Suzuki et al. reported that CD8(+) T cells can remove T. gondii cysts by their perforin-mediated cytotoxic activity. They provided a novel mechanism of the immune system against chronic infection with T. gondii [146]. Ochiai et al. found that CD8(+) T cells are capable of removing T. gondii cysts by recognizing epitopes commonly expressed in type II and III strains of T. gondii or cross-reactions between these two genotypes [147].

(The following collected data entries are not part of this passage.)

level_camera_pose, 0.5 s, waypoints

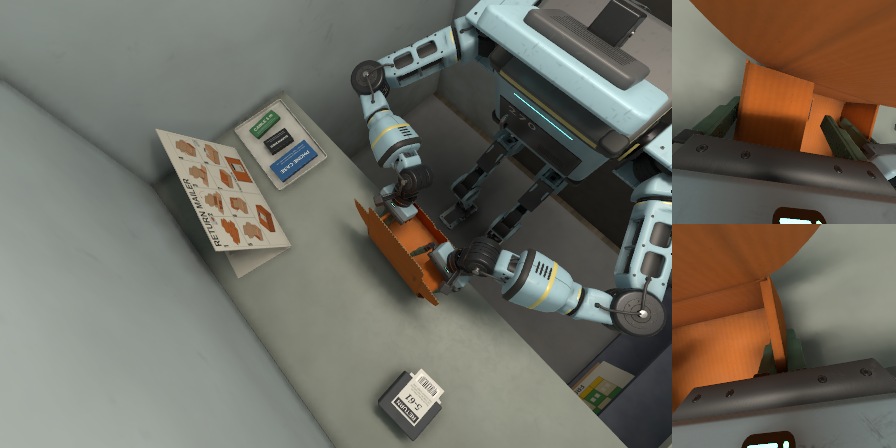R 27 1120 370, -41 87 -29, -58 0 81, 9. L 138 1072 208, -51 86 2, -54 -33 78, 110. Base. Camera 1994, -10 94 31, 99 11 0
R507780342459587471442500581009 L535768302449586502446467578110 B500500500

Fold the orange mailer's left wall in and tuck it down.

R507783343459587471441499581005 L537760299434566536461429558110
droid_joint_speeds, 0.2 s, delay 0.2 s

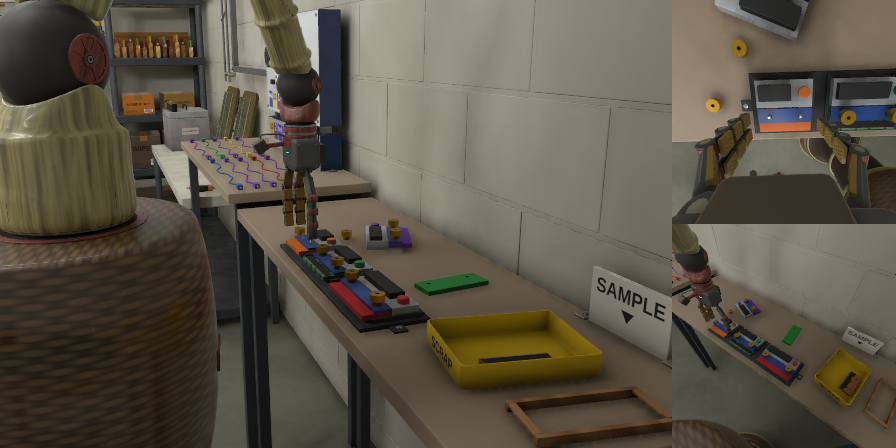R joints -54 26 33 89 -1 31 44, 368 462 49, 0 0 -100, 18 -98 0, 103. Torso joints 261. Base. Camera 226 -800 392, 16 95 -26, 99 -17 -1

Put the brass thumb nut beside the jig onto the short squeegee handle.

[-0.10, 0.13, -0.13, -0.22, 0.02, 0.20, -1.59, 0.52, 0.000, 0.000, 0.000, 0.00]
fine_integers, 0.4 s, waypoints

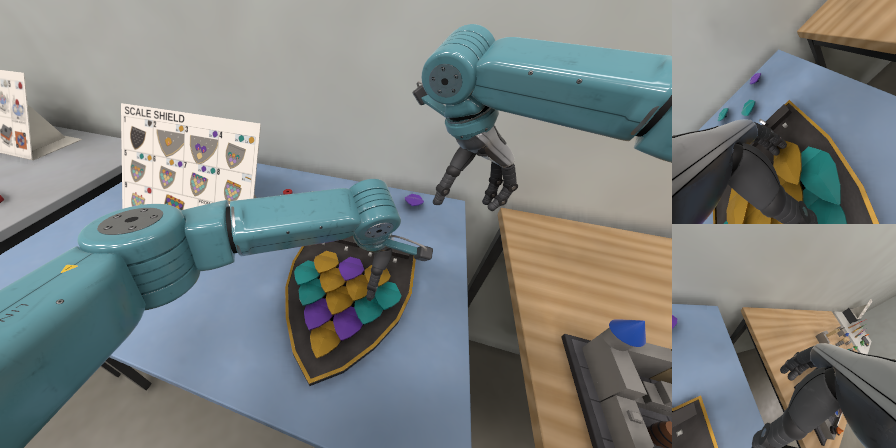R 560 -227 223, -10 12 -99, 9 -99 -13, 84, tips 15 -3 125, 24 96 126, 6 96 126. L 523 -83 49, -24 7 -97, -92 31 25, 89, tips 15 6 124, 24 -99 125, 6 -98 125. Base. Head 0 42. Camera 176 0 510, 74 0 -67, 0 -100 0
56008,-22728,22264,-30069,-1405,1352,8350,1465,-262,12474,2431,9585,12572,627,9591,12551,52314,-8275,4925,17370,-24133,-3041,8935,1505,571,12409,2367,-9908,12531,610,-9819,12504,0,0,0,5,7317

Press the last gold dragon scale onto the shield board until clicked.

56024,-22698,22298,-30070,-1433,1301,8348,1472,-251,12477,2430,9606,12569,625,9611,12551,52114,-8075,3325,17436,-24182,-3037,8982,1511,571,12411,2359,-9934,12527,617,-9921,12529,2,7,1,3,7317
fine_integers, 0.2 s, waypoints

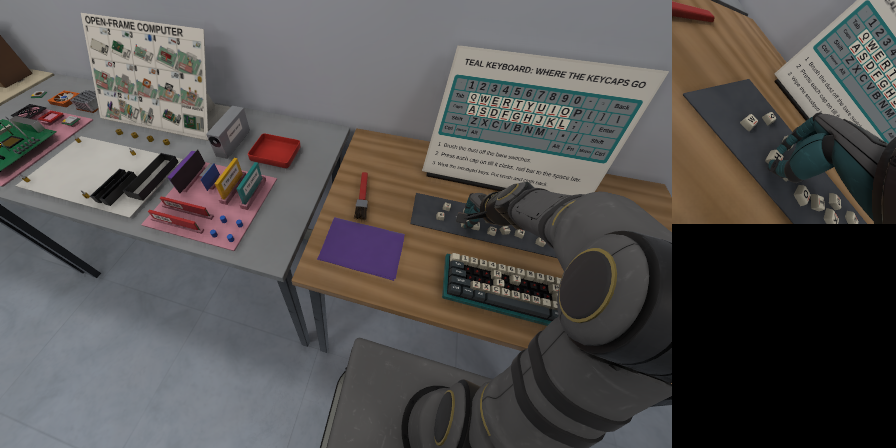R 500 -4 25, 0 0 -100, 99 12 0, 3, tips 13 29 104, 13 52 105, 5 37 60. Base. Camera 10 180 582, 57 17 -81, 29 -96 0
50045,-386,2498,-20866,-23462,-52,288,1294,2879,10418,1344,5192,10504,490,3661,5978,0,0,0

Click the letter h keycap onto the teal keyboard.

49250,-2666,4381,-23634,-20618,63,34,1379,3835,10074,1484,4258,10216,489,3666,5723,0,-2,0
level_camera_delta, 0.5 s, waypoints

A review article by Assolini et al. on nano-medicine advances in toxoplasmosis shows that nano-materials smaller than 1000 nm particle in size are currently being investigated as an alternative for the treatment of T. gondii infection [148]. Similarly, Adeyemi et al. reported that inorganic gold, silver and platinum nanoparticles (NPs: 0.01–1,000 μg/mL) caused 90% inhibition of T. gondii growth with EC50 values of ≤7, ≤1 and ≤100 μg/mL for gold, silver, and platinum NPs, respectively [149]. In an evaluation of the effect of enzymes on T. gondii, de Carvalho et al. demonstrated that incubation of macrophages with trypsin significantly inhibited the uptake of T. gondii and confirmed that treatment of macrophages with cytochalasin D under such conditions blocks the typical phagocytic process and partially inhibits T. gondii infection in the cells [150].

8. Conclusion

The results of research clearly indicates that food contaminated with all structural forms of T. gondii (tachyzoites, bradyzoites, oocysts, sporocysts, sporozoites and enteroepithelials) pose a risk to public health if consumed in raw or undercooked meat, unpasteurized milk, raw vegetables and water contaminated with T. gondii oocysts from cat feces. Food preservation technologies are based on the prevention if the growth, the inactivation or killing of the microorganism. This review describes all appropriate and applicable methods and their parameters for effective inactivation, prevention or killing of T. gondii in different types of food and tissues. There are other ways to inactivate T. gondii that have not been the focus of research thus far. We therefore suggest that further research should evaluate the treatment of food samples with novel thermal or non-thermal technologies and chemical and biochemical processing methods for the inactivation of T. gondii. These include PEF, PLT, CP, pulsed UV, tumbling and injection, enzymes, active packaging materials and Hurdle technology. Many technological, economic and regulatory barriers must to be overcome before the food supply can benefit from these methods.

Funding Statement

This work was supported by the Shahid Beheshti University of Medical Sciences, Tehran, Iran.

Acknowledgments

This study is related to the project NO. 1396/54047 from Student Research Committee, Shahid Beheshti University of Medical Sciences, Tehran, Iran. We also appreciate the “Student Research Committee” and “Research & Technology Chancellor” in Shahid Beheshti University of Medical Sciences for their financial support of this study.

Disclosure statement

No potential conflict of interest was reported by the authors.